3. Differ fluorescence parabolic dish concentrator are parabolic dish concentrator is used together with the objective, but at the same time difference and fluorescence joint observation, already can see fluorescence image, and can see the difference image, help to fluorescent accurate location. General fluorescent observation rarely need this kind of parabolic dish concentrator.

(5) the objective

The objective of all can be used, but the best is away of these color difference, because of its auto-fluorescence microscopic and pervious to light performance (the wavelength range) suitable for fluorescence. Due to the perspective of fluorescence microscope images in brightness and the objective lens is proportional to the mouth of the rate, and inversely proportional to magnification, so in order to improve the image of the fluorescence intensity, should use rate of these big mouth lens. Especially in the influence at high magnification is very obvious. So on fluorescence of the specimen is not strong, should use rate of these big mouth lens, cooperate with the lowest possible eyepiece (4 x, 5 ×, 6.3 by, etc.).

(6) the eyepiece

In the use of low power eyepiece fluorescence microscope, such as a 5 × and 6.3 x.

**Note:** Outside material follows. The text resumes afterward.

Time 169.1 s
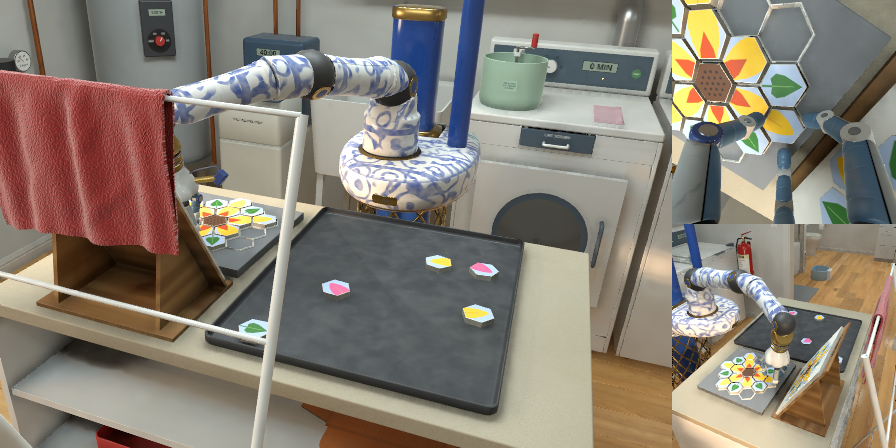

The past is multi-purpose list tube eyepiece, because its brightness than double barrel twice as tall as the eyepiece above, but the present research fluorescence microscope multi-purpose eyepiece double tube, observation is very convenient.

(7) fall shot all devices

The new fall shot all device is the light of light sources to shoot to interfere in spectral filters, wavelength a short part (ultraviolet and violet blue) due to the nature of the coating on the filter and reflection, when filter to light source of a 45. Tilt, the vertical into the objective, the optical lens into specimens, make specimen is motivated, then directly on the objective of parabolic dish concentrator role. At the same time, the filter long part (green, yellow, red, etc), to filter through is, therefore, not the direction to the objective reflection, filters, plays a triggering filter board effect, because of the specimen in visible light long fluorescent area, can through to filter the eyepiece observation, the brightness of the fluorescent image magnification increase and improve with, in high amplification than transmission light source is strong. It is divided outside the function of transmission type illuminant, more suitable to the opaque and translucent specimens, such as thick slices, the membrane filter, colonies, tissue culture of specimens, directly observed. In recent years the development of new fluorescent microscopy used more fall shot all device, called the fall shot a fluorescent microscope.